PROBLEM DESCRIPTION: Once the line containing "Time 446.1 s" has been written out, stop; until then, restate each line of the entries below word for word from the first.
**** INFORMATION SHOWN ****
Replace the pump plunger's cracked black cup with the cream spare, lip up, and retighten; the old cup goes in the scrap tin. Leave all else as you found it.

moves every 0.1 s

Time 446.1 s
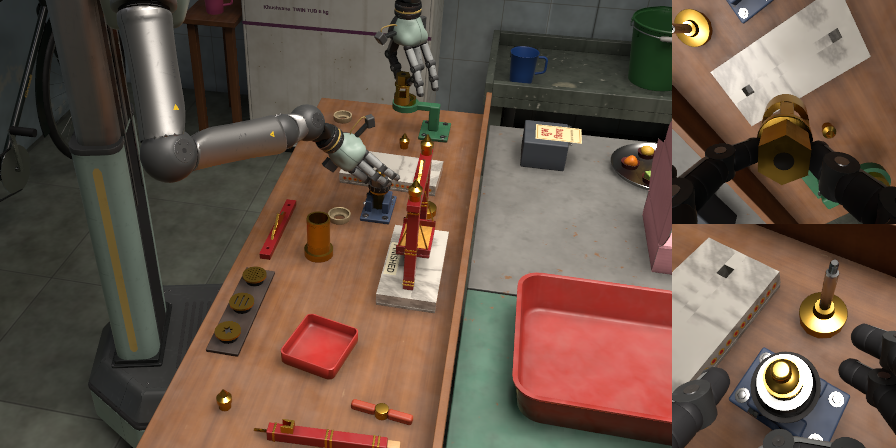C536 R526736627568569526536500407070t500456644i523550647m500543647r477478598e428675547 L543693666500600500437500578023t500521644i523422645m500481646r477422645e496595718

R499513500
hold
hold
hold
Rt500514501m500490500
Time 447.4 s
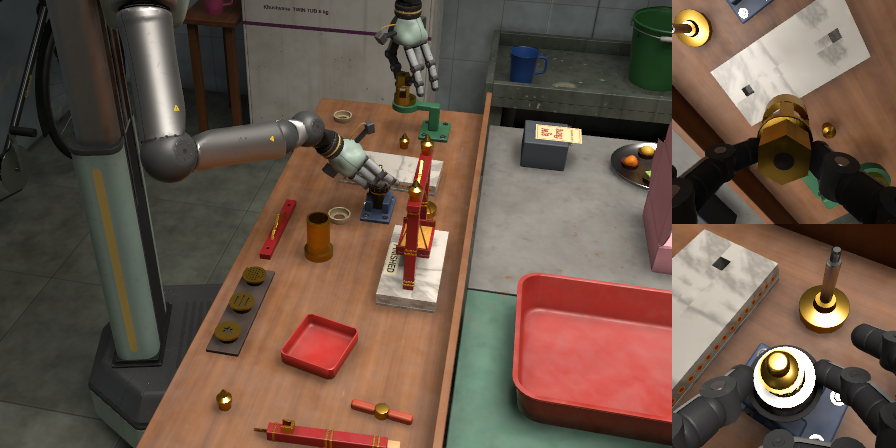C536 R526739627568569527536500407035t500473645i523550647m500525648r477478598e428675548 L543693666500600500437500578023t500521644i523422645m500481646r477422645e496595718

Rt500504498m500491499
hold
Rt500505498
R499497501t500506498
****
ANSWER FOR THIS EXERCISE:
Replace the pump plunger's cracked black cup with the cream spare, lip up, and retighten; the old cup goes in the scrap tin. Leave all else as you found it.

moves every 0.1 s

Time 446.1 s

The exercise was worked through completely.